They can access detailed metrics, logs, traces, and other telemetry data, which enables them to diagnose issues quickly and take proactive actions.
These systems often incorporate sophisticated anomaly detection algorithms that can identify deviations from expected behavior, triggering alerts and enabling prompt responses.
In smaller environments, where resources may be limited, the level of operational visibility may be reduced. Monitoring tools and observability solutions might be less comprehensive or absent altogether.
As a result, SREs may face challenges in obtaining timely and detailed information about the system’s performance.
The lack of real-time insights can hinder their ability to make proactive adjustments and respond promptly to potential issues.
4. Experimentation is much harder
One of the benefits of having a large volume of production data is the ability to experiment and iterate rapidly.
SREs at larger organizations can test changes, optimizations, or new features on subsets of the data, measure their impact, and iterate based on the results.
This iterative approach allows them to fine-tune systems continuously, leading to better performance and reliability over time.
In smaller environments with low-traffic or low-throughput, the limited data available restricts the scope for experimentation and iteration.
SREs may need to rely on external benchmarks, industry best practices, or theoretical knowledge to make adjustments, as they may not have sufficient data to support the evaluation of the impact of changes.
This increases the risk of making suboptimal adjustments or missing opportunities for improvement.
It’s not all doom and gloom for smaller organizations because…
Alerting is one area you can have early SRE wins
One area where the low-data disadvantage for smaller organizations is obvious is the alerting process.
I’ve learned a few tips from several SREs to help alleviate this issue:
Simplify your alerts
Eliminate alerts triggered by individual events. Instead, focus on identifying and responding to broader patterns or trends. By doing so, you can reduce the noise and avoid overwhelming your team with unnecessary notifications.
Adopt percentage-based Service Level Objectives (SLOs)
If your system has low throughput, consider extending the evaluation time range for your SLOs.
This adjustment allows for a more accurate assessment of system performance over a reasonable timeframe, providing a better understanding of potential issues or deviations from expected behavior.
Manage alarm notifications effectively
If you’re concerned about receiving alarms during off-hours but unable to extend the evaluation window, customize your alarm’s notification policy to limit alerts to business hours only.
Inject synthetic traffic
Injecting synthetic traffic can help overcome the low data problem.
Generating synthetic traffic involves simulating artificial requests or interactions with your system to mimic real user behavior.
By incorporating synthetic traffic, you have more data to gauge the health & performance of your system and respond with proactive measures.
This approach helps identify potential issues before they affect real users and trigger alarms.
Synthetic traffic can be scheduled to run at regular intervals or triggered by specific events, providing continuous monitoring and alerting capabilities.
Group your services for less alert noise
The chaos from having a myriad of services only compounds in the incident response process.
Grouping related services might reduce the headache.

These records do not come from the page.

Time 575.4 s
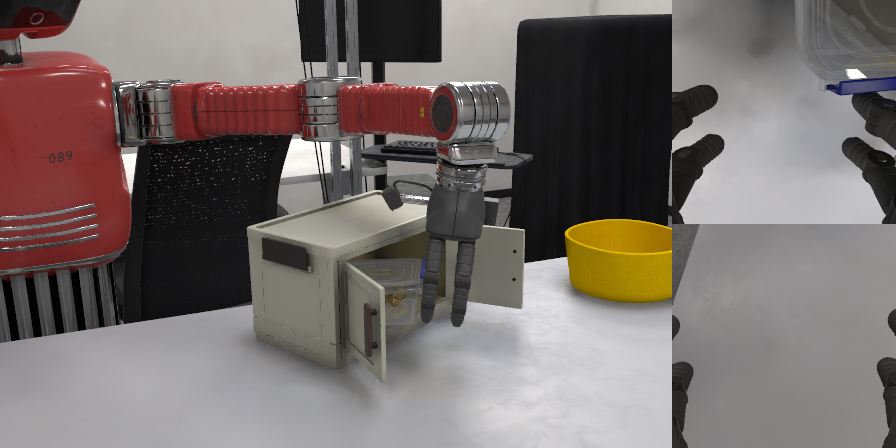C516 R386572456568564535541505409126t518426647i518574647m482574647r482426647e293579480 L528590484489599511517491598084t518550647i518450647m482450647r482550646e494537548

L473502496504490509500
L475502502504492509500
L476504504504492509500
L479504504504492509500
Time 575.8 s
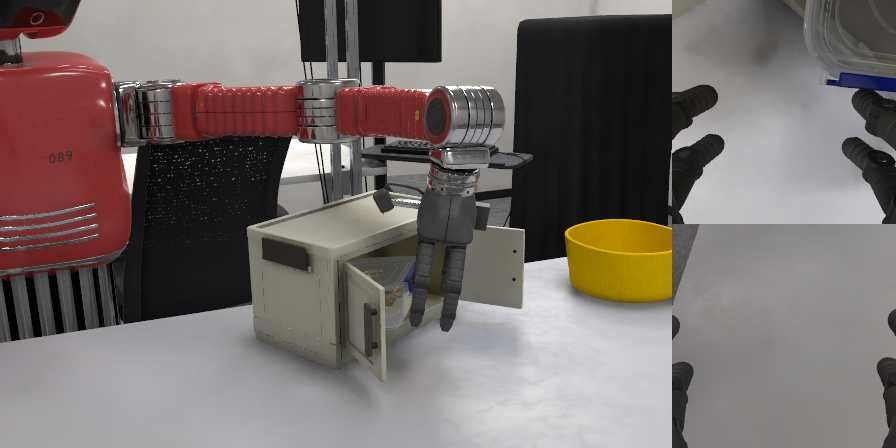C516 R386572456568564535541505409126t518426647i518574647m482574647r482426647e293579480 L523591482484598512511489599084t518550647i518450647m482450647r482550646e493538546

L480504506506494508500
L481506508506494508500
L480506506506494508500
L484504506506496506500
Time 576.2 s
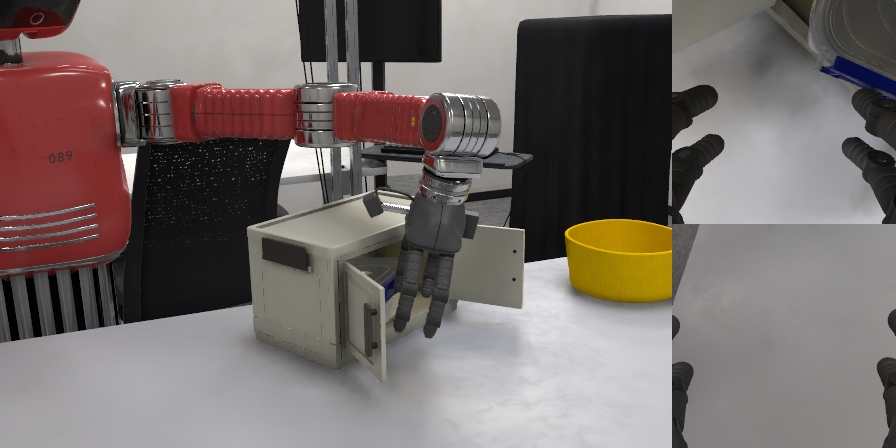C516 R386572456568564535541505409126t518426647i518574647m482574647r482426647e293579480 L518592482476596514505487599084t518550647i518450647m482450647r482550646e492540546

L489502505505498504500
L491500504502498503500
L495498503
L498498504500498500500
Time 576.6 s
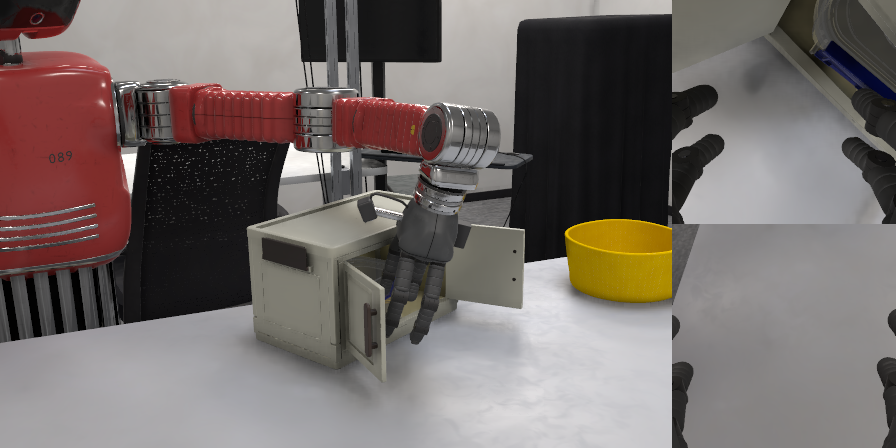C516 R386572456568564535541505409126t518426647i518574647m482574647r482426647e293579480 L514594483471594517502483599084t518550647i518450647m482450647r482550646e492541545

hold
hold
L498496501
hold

It involves categorizing related components or microservices into logical groups based on their dependencies and functionality.
By doing so, you can establish more meaningful and manageable alerting rules.
Instead of setting up alerts for individual services, you can define alerts at the group level. This approach reduces alert noise and helps prioritize and troubleshoot issues more effectively.
Grouping services also enables you to create aggregated metrics and observability dashboards, allowing for a holistic view of system health.
By incorporating synthetic traffic and grouping services, small SRE organizations can enhance their alerting processes:
These practices can help small SRE organizations streamline their alerting systems, improve incident response times, and enhance overall system reliability.
How to compose your SRE team and function
Start with this absolutely essential capability first
So you’ve had the chance to build a greenfield SRE team because:
- you got a few early wins like improving incident response or
- got the mandate from an executive who likes the SRE concept
How are you going to pull it off? Let’s run through a few considerations
The first step is to focus on observability.
You must achieve a degree of proficiency in this before you can make any tangible gains from automation, capacity planning, or anything else.
In simple terms, observability lets you see how well the infrastructure and services on top of it are performing and find any issues.
Once you have this down, you can then use data to make decisions about where and how to develop automation, for example.
You may still have to deal with the low-data problem I mentioned earlier, but you will at least have some direction versus no data at all.
Your next challenge after handling observability
This next challenge is something that all SREs deal with incident response. In reality, it should be called incident management.
SREs should not be the sole professionals on a 24/7 basis looking into incidents.
They should be the ones taking charge of developing an effective system around incident response. Hence incident management.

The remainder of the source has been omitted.